1. A coberto da ap. ..., de …/…/…, foi pedido o registo de aquisição do prédio n.º …,

freguesia e concelho de ..., a favor de ..., …, … e … (1/4 sem determinação de parte ou direito, em representação do legatário ..., falecido em 4 de Agosto de 2008), e de ... (1/4), ... (1/4) e ... (1/4), por legado.

1.1. Para prova do facto aquisitivo foi junta certidão do testamento cerrado de ...,

titular inscrito do prédio objecto mediato do registo, de que se extrai, com relevância para a qualificação, que a ..., …, … e ... é deixado «o prédio urbano sito na Rua ..., …, no ..., da freguesia de ..., Concelho de ..., inscrito na matriz sob o artigo ...».

1.2. Mais se retira, da aludida certidão, que o testador faleceu em 5 de Dezembro de 2010, no estado de viúvo de ..., e que o seu testamento foi aprovado por

instrumento notarial e apresentado para abertura no dia 10 de Dezembro de 2010, lavrando-se o competente acto notarial.

1.3. Junto ao pedido de registo constam ainda prova do cumprimento das

obrigações fiscais, certificado notarial relativo ao nome de ..., por que também é conhecido o legatário ..., e a habilitação de herdeiros de ...

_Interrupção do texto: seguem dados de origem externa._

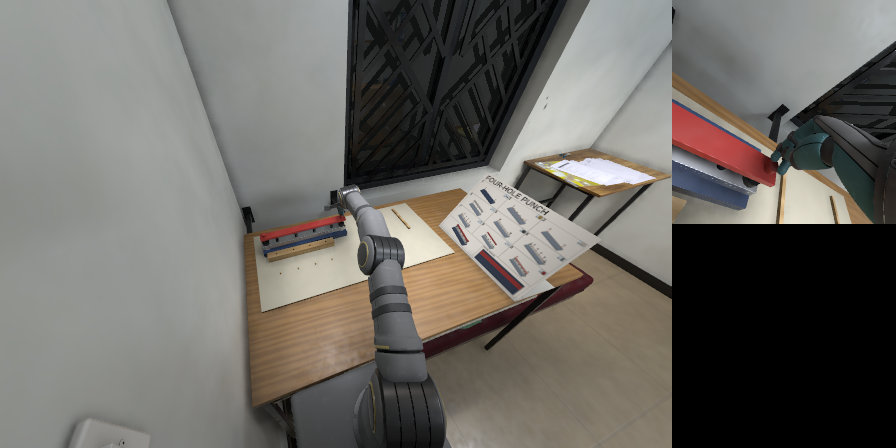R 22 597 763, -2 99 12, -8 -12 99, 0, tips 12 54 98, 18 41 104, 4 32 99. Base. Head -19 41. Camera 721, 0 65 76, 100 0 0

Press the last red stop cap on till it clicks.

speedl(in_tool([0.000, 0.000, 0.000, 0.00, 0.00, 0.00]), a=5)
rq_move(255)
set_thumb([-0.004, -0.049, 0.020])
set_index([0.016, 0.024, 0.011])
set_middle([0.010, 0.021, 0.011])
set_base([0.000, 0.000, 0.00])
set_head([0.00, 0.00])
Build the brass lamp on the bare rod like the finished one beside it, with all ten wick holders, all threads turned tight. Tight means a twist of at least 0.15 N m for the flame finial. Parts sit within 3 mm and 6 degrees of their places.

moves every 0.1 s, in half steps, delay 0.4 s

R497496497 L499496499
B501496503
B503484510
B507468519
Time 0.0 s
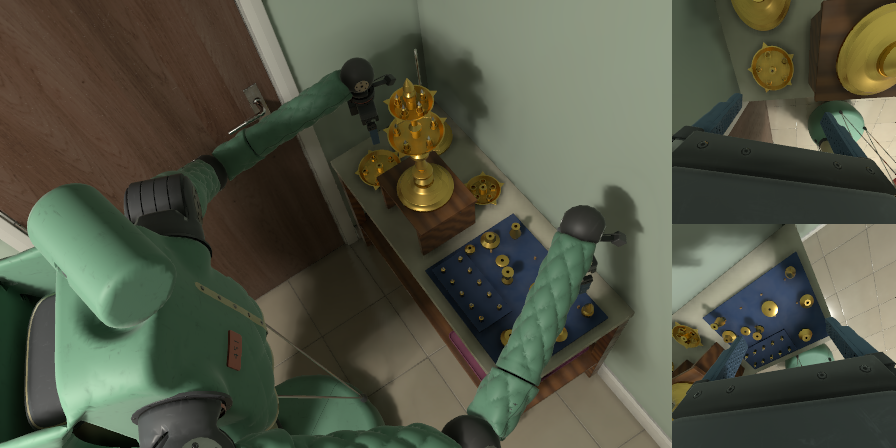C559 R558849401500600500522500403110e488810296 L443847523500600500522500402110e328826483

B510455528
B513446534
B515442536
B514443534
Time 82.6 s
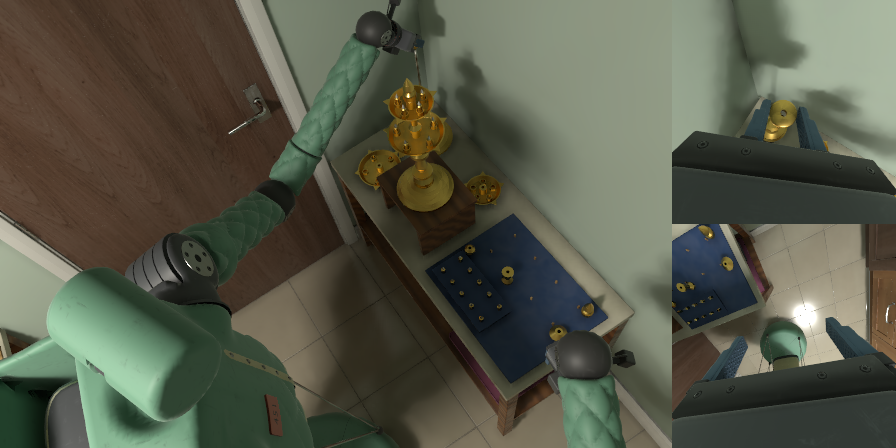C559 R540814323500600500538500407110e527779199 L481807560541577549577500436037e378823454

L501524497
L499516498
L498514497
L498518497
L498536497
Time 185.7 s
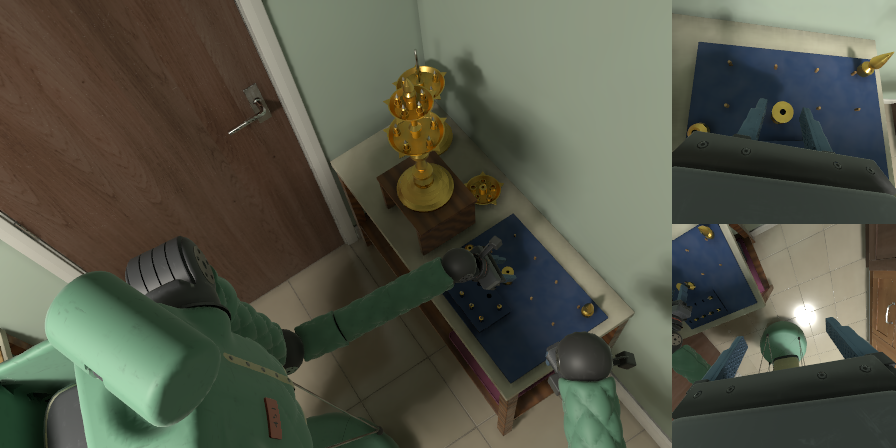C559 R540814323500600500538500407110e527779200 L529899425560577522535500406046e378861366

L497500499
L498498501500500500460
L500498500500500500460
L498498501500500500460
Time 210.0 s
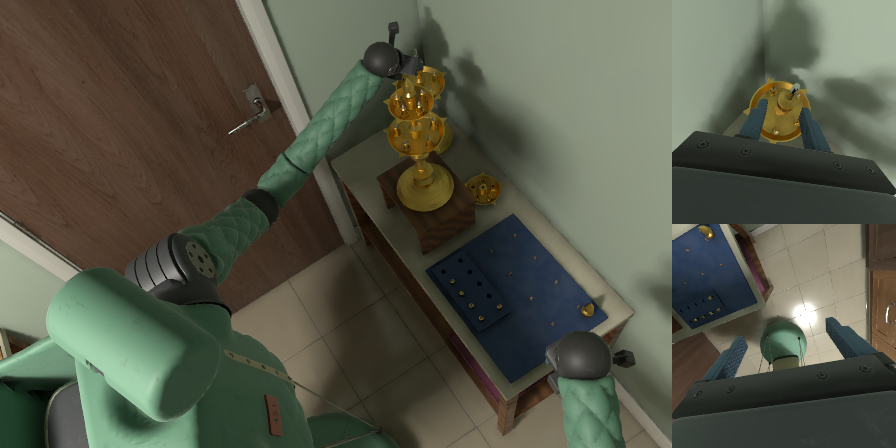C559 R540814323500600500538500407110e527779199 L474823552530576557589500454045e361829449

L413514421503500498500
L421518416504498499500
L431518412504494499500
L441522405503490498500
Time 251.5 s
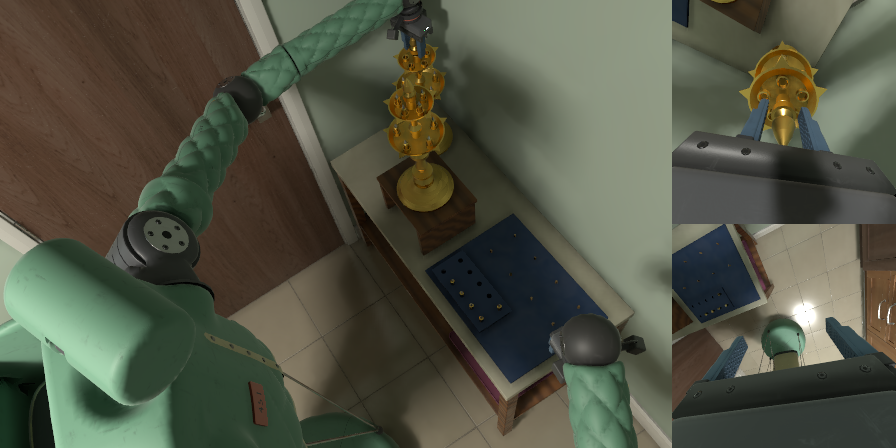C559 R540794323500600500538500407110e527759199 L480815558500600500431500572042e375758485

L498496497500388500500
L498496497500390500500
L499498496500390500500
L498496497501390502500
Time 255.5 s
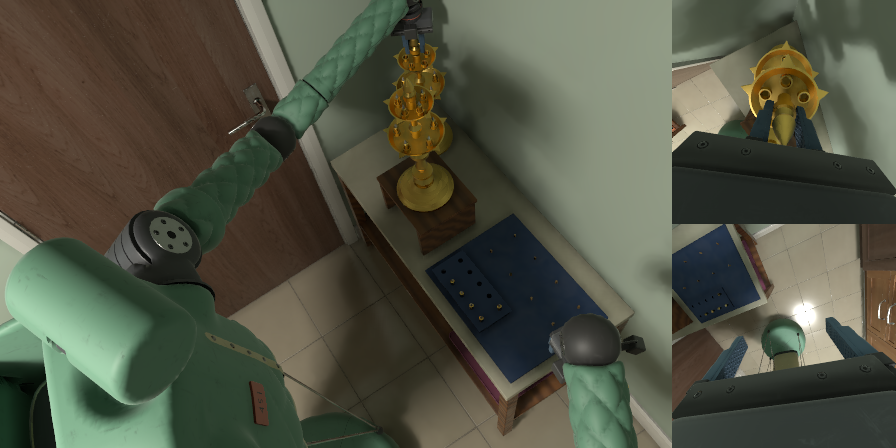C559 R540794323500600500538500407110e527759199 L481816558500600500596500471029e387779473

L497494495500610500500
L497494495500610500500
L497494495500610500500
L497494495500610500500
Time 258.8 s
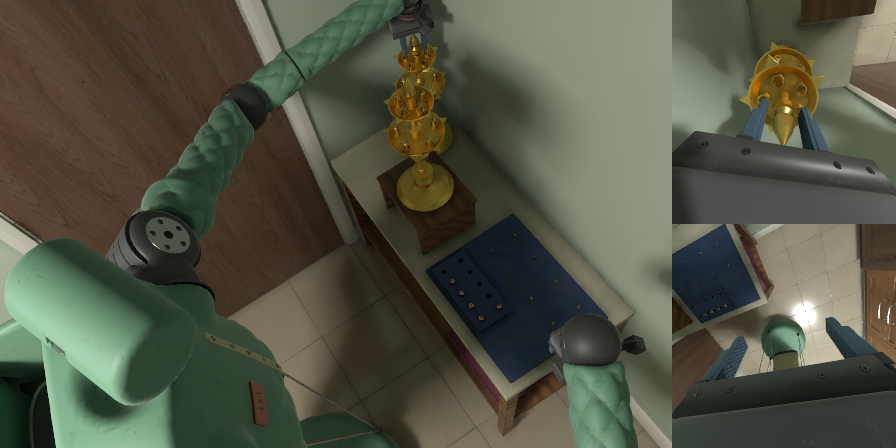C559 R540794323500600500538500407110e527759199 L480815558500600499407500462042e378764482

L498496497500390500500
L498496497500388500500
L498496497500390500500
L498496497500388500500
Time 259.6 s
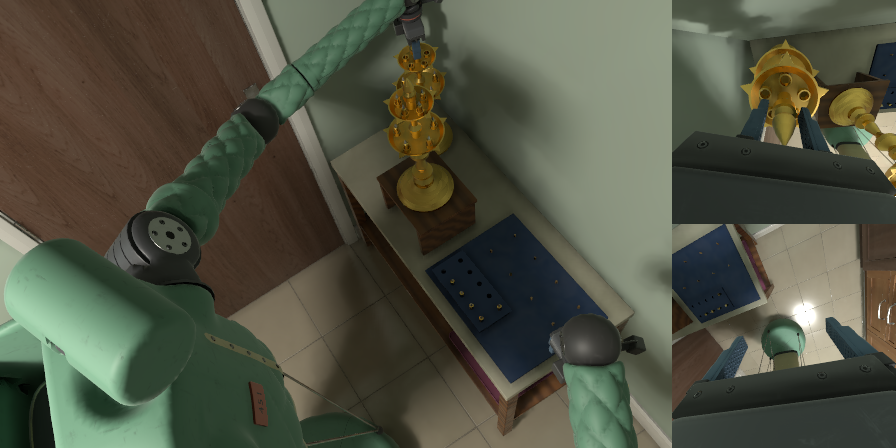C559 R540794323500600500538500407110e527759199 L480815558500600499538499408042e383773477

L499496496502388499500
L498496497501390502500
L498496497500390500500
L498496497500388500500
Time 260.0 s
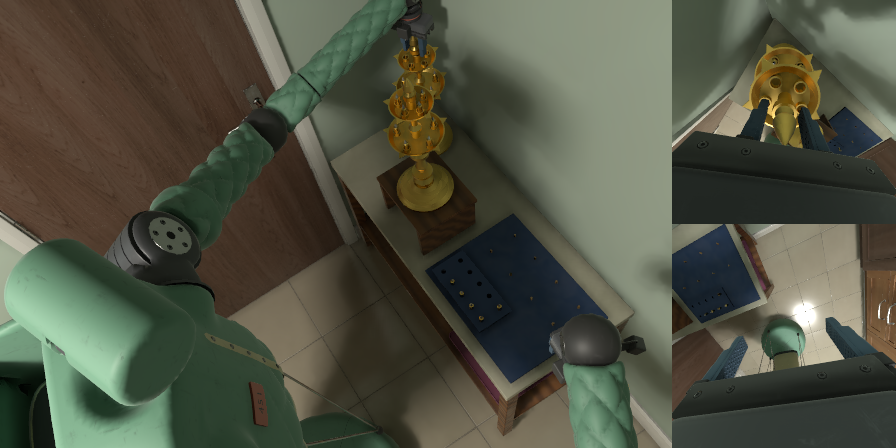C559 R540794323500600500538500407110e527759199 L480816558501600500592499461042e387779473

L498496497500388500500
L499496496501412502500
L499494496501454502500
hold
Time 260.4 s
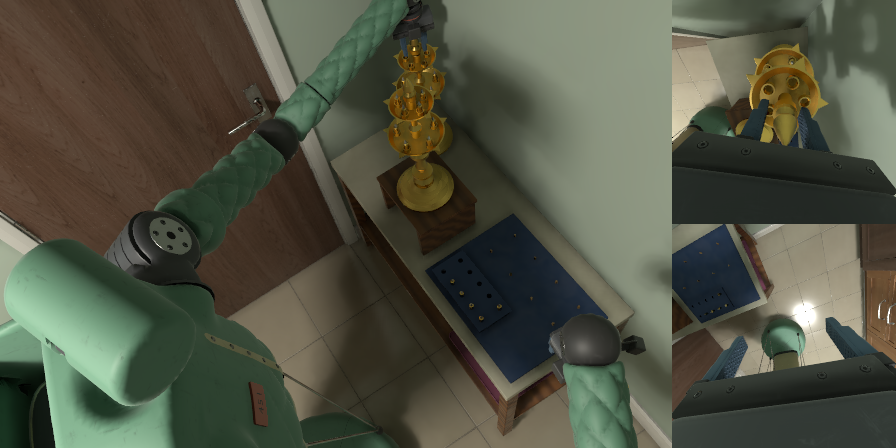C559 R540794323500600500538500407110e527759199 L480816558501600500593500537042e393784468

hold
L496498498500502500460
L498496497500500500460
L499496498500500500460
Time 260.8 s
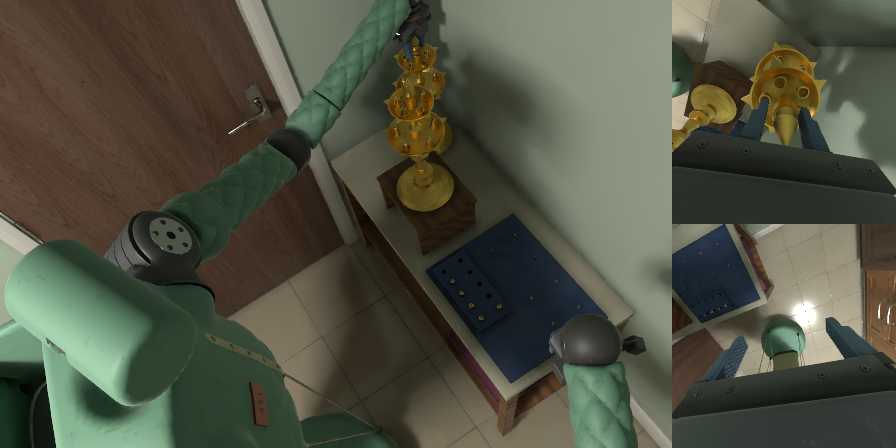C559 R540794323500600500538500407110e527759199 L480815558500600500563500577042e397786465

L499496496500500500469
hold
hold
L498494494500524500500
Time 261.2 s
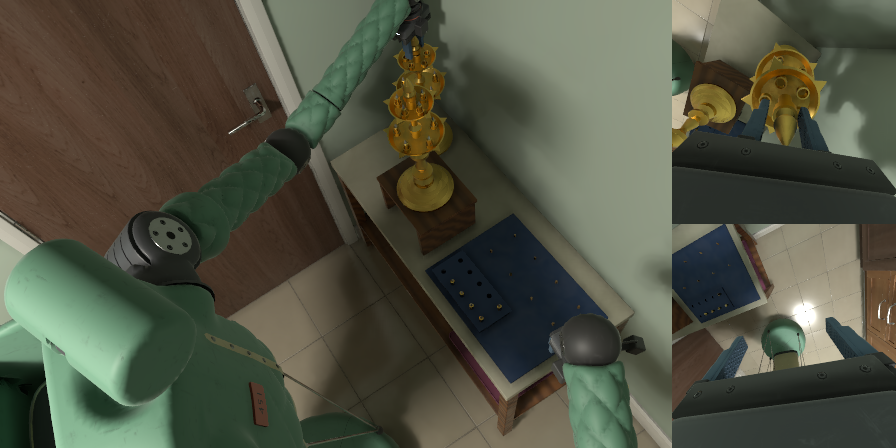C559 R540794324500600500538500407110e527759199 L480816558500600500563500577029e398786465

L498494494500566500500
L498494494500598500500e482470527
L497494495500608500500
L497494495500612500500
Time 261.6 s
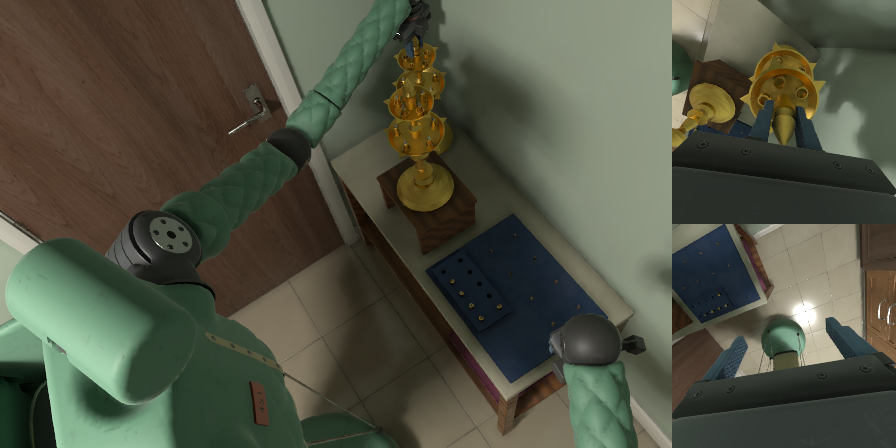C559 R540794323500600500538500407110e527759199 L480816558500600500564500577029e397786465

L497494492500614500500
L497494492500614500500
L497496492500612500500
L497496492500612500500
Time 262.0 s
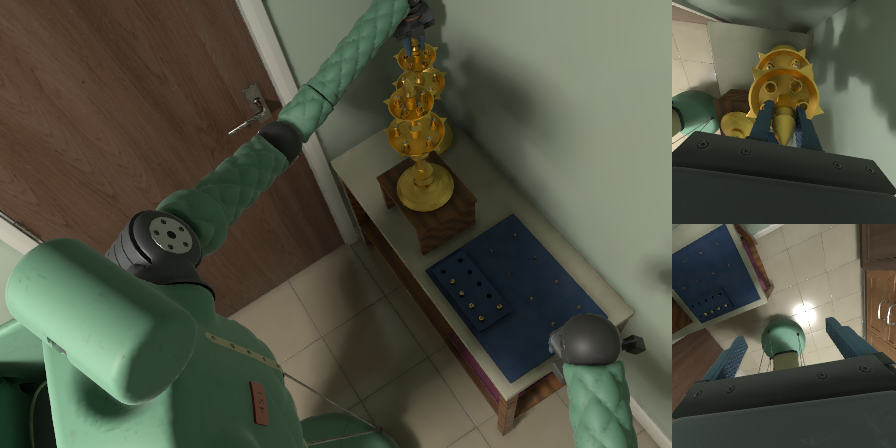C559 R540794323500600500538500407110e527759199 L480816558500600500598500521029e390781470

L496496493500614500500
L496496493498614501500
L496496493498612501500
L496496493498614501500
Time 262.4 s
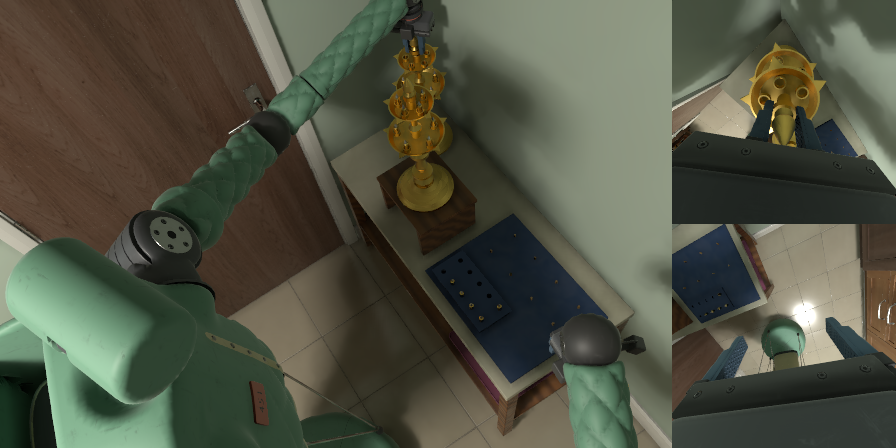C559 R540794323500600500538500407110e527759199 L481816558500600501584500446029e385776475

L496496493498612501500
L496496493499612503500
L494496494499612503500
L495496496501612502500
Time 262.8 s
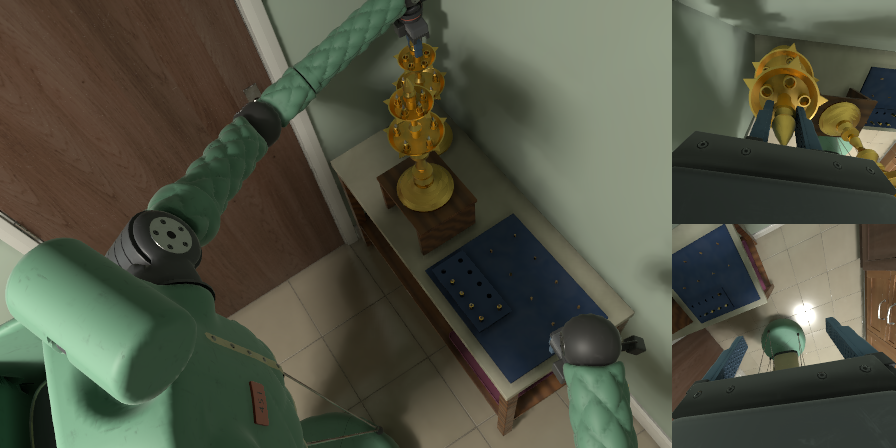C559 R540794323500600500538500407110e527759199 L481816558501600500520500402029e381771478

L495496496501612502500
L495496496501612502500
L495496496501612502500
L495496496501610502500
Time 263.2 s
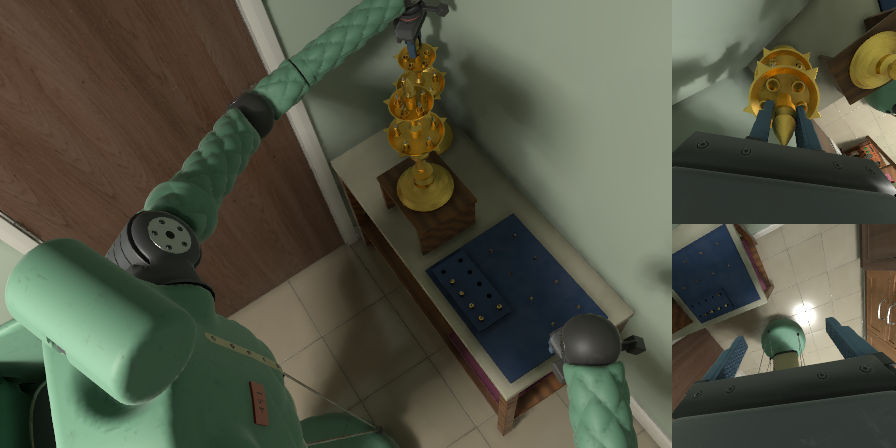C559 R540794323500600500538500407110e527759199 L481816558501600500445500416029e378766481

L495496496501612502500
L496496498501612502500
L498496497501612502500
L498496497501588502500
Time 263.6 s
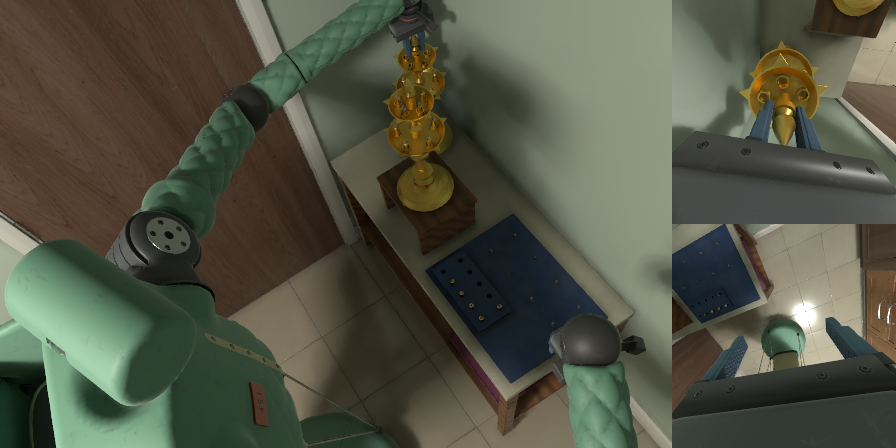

1.4. Em declarações complementares, além da identificação completa dos

legatários, é salientado o lapso quanto à situação matricial do prédio, dizendo-se que a este corresponde o n.º ... da matriz urbana e não o n.º ... referido no testamento, que respeita a prédio com outra localização e que não pertence, nem nunca pertenceu, ao testador.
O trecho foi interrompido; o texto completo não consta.